Your parents are happy together, you must understand you're a product, you're not them, you're not their love, not entirely, as they share love, you'll feel incomplete affection.
Your friends fade away as you recall someone that loves you, who really cares about YOU.
¿Where are you? Oh, stranger.
Many people claiming your importance, but you do not take them in count.
You want that person, the one who said those words of great magnitude.
¿Who are you? Oh, stranger.
If that one person you already know refuses to minimize you, that would work, that ain't happening any time soon.
But another person you know cannot ignore the hate, the afraid, the ignorance, this isn't working.
¿What are you going to do? ¿What I'm going to do?
Then I realize how important I am to myself ¿is it not?
Yes, you're right.
I'm the only one in the first row cheering myself, I'm the only one there, hoping me to win, this veil of apathy and negativity is blinding my self-esteem, my own love.
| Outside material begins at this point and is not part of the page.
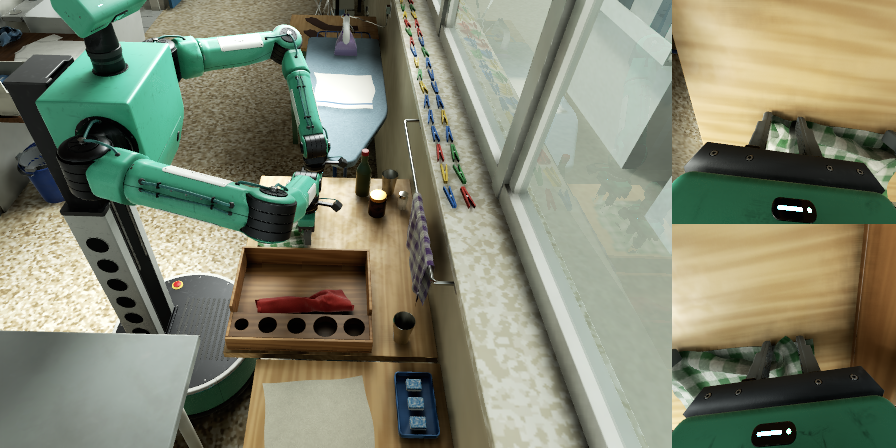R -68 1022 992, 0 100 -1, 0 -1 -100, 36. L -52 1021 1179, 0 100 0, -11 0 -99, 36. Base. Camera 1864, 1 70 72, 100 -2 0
There will be no one else doing that, being with me in the worst, in the most precarious moment, in the absolute sadness.
I will rise again.
(momentos de depresión endógena temporal, se me pasará en un ratito... sí, yo escribí eso, me gusta mas escribir en inglés que en español, se me facilitan los verbos, escribo bien cagado, todo está bien clicheado, pero me sirve para desahogar ciertos aspectos de mi vida que no dejan de atormentarme y aparentemente, nunca dejarán de hacerlo).